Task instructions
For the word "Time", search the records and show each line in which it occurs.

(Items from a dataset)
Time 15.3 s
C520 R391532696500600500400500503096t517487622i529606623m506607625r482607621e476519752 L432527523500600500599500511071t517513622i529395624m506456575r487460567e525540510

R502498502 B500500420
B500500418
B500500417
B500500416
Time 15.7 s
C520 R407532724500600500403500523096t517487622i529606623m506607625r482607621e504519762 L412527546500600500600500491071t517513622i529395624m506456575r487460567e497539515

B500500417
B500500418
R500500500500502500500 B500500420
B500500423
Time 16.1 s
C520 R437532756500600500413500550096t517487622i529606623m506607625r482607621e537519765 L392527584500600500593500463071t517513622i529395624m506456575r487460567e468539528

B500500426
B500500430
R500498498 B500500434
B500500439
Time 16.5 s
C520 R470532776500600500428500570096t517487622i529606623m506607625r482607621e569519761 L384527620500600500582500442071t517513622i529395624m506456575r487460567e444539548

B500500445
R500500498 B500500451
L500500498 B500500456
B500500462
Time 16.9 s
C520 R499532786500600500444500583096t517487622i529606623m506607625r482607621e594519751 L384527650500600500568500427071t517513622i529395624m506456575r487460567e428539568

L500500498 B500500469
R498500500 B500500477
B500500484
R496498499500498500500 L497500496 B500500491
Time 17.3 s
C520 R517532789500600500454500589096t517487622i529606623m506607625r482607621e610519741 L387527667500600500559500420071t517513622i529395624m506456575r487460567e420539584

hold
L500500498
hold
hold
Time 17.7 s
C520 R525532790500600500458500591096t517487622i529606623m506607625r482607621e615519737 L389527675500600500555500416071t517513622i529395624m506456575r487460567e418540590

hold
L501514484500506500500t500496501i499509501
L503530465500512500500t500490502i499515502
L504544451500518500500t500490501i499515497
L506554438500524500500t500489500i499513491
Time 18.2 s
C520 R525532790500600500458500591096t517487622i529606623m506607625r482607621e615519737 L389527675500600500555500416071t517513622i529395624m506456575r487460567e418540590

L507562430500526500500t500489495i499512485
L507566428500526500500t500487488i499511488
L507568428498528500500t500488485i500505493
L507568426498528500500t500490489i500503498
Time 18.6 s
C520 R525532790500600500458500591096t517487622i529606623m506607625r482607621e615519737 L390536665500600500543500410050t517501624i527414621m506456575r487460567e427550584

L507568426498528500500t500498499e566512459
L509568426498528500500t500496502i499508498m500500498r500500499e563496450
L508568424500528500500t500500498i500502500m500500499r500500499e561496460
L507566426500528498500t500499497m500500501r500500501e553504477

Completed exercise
Time 15.3 s
Time 15.7 s
Time 16.1 s
Time 16.5 s
Time 16.9 s
Time 17.3 s
Time 17.7 s
Time 18.2 s
Time 18.6 s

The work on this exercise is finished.